There is now a live feed into Kafka which can be queried using openLooKeng.

Epilogue: Time stamps

The tweets feed that was set up in the last step contains a time stamp in RFC 2822 format as created_at attribute in each tweet.

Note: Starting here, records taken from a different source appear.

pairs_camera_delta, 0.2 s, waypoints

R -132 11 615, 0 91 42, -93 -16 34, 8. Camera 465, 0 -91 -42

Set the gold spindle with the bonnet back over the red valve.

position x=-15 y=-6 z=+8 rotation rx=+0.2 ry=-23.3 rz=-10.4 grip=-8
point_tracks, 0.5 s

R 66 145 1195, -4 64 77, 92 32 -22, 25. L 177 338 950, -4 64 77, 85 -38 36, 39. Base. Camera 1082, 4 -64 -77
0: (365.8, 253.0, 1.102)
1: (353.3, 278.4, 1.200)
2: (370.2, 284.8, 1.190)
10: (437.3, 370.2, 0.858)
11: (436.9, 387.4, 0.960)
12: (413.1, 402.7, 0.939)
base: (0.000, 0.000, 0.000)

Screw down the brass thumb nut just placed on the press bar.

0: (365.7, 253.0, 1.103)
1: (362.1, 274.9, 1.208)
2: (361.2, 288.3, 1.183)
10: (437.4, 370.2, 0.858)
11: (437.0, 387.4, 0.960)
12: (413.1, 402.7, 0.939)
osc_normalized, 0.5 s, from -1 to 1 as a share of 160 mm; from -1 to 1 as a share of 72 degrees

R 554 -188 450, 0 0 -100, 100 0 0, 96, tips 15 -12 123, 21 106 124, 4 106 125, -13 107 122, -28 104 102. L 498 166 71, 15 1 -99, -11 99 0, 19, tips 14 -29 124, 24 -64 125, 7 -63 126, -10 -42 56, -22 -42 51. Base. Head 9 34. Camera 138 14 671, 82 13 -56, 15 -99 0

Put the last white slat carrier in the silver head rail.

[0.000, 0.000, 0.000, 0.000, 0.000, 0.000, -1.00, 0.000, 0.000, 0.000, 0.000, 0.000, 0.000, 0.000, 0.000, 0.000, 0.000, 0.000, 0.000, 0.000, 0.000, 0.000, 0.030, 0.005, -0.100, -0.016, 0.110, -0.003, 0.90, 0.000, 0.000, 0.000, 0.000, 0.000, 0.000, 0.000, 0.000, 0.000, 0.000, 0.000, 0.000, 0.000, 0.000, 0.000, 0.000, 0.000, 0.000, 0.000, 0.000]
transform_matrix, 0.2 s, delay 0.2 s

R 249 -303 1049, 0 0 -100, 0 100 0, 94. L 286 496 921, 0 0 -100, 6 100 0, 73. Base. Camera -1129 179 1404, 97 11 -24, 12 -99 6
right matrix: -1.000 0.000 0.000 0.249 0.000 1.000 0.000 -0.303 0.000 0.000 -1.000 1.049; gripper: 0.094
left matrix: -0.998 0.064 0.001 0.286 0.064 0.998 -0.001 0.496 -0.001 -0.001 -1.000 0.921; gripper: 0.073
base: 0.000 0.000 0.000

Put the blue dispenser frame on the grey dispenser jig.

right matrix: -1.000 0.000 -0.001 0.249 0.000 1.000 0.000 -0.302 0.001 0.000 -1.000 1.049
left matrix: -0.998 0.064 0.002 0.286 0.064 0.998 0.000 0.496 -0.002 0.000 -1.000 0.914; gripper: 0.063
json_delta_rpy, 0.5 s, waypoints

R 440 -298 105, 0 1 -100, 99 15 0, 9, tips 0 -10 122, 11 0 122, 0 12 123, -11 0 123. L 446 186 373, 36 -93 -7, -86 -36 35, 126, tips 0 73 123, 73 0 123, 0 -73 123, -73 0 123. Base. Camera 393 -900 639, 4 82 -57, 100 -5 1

  1. lk:default> SELECT DISTINCT json_extract_scalar(_message, '$.created_at')) AS raw_date
  2. -> FROM tweets LIMIT 5;
  3. raw_date
  4. --------------------------------
  5. Tue Jul 29 21:07:31 +0000 2014
  6. Tue Jul 29 21:07:32 +0000 2014
  7. Tue Jul 29 21:07:33 +0000 2014
  8. Tue Jul 29 21:07:34 +0000 2014
  9. Tue Jul 29 21:07:35 +0000 2014
  10. (5 rows)

The topic definition file for the tweets table contains a mapping onto a timestamp using the rfc2822 converter:

  1. ...
  2. {
  3. "name": "created_at",
  4. "mapping": "created_at",
  5. "type": "TIMESTAMP",
  6. "dataFormat": "rfc2822"
  7. },
  8. ...

This allows the raw data to be mapped onto a openLooKeng timestamp column:

  1. lk:default> SELECT created_at, raw_date FROM (
  2. -> SELECT created_at, json_extract_scalar(_message, '$.created_at') AS raw_date
  3. -> FROM tweets)
  4. -> GROUP BY 1, 2 LIMIT 5;
  5. created_at | raw_date
  6. -------------------------+--------------------------------
  7. 2014-07-29 14:07:20.000 | Tue Jul 29 21:07:20 +0000 2014
  8. 2014-07-29 14:07:21.000 | Tue Jul 29 21:07:21 +0000 2014
  9. 2014-07-29 14:07:22.000 | Tue Jul 29 21:07:22 +0000 2014
  10. 2014-07-29 14:07:23.000 | Tue Jul 29 21:07:23 +0000 2014
  11. 2014-07-29 14:07:24.000 | Tue Jul 29 21:07:24 +0000 2014
  12. (5 rows)

The Kafka connector contains converters for ISO 8601, RFC 2822 text formats and for number-based timestamps using seconds or miilliseconds since the epoch. There is also a generic, text-based formatter which uses Joda-Time format strings to parse text columns.